Kondisi ini tentu saja memprihatinkan sebab selain banyak masyarakat yang bergantung pada pasar rakyat murah dan terjangkau, para pedagang kehilangan lahan mencari sesuap nasi.
Sejatinya tokoh-tokoh pemerintahan punya kapasitas lebih dalam mengimbau masyarakat. Irman Gusman dan DPD RI pada awal 2014 mencanangkan Gerakan Nasional Belanja Pasar Tradisional yang dimulai di Solo. Inisiatif ini ada karena kegelisahan yang besar dengan keberadaan pasar ritel modern, yang tidak hanya tumbuh di perkotaan tapi juga di pedesaan kecil. Sedikit demi sedikit menggeser lahan ekonomi para pedagang pasar rakyat.
Sebagai Penyokong Ekonomi Kerakyatan
Industri mikro dalam pasar tradisional merupakan elemen vital perencanaan ekonomi dan pembangunan bagi banyak kota di seluruh dunia. Cohen (1986) menunjukkan bahwa nilai penjualan tahunan pasar tradisonal seluruh wilayah Bogor mencapai 67 juta dollar. Mempertahankan pasar tradisional menjadi krusial sebab sektor informal pasar rakyat tumbuh sangat cepat daripada pertumbuhan formal sektor di daerah urban pada banyak negara.
Anggapan paling logis menurut Farbman (1980), alasannya adalah pertambahan penduduk kota yang signifikan (termasuk perpindahan penduduk desa-kota) dan bertumbuhnya lapangan pekerjaan informal akibat pembangunan industri skala besar. Ini mengakibatkan kebutuhan masyarakat akan kebutuhan mendasar (makan-minum) pada pasar rakyat mewujud semakin besar.

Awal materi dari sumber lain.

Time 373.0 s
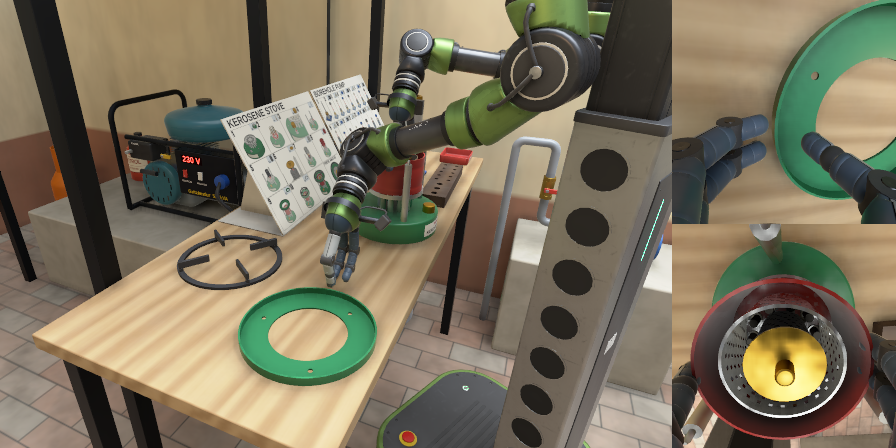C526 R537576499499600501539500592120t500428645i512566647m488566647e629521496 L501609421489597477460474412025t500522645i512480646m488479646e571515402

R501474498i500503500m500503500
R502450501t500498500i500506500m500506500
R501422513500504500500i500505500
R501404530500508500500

Pada umumnya, pasar tradisional berlokasi di tempat yang kecil dengan kios-kios yang juga berukuran kecil. Pedagang pun hanya membutuhkan kemampuan dasar, fasilitas umum standar, dan sumber daya yang kecil. Meski demikian, di balik semua itu, pasar rakyat menyimpan potensi pendapatan yang besar dan lapangan pekerjaan yang terbuka lebar bagi masyarakat kecil.
Penelitian Chapman (1984) di Bogor menunjukkan, dengan penduduk berjumlah 250 ribu, ada tersedia 18 ribu kios-kios tradisional, yang artinya perbandingan setiap 14 jiwa berkumpul, ada 1 pasar yang terbentuk di komunitas tersebut. Kecenderungan yang sama diperlihatkan di Amerika Tengah, di mana organisasi internasional tenaga kerja (ILO) menemukan serapan tenaga kerja aktif di kota-kota besar memiliki angka 29 persen pada pasar-pasar tradisional.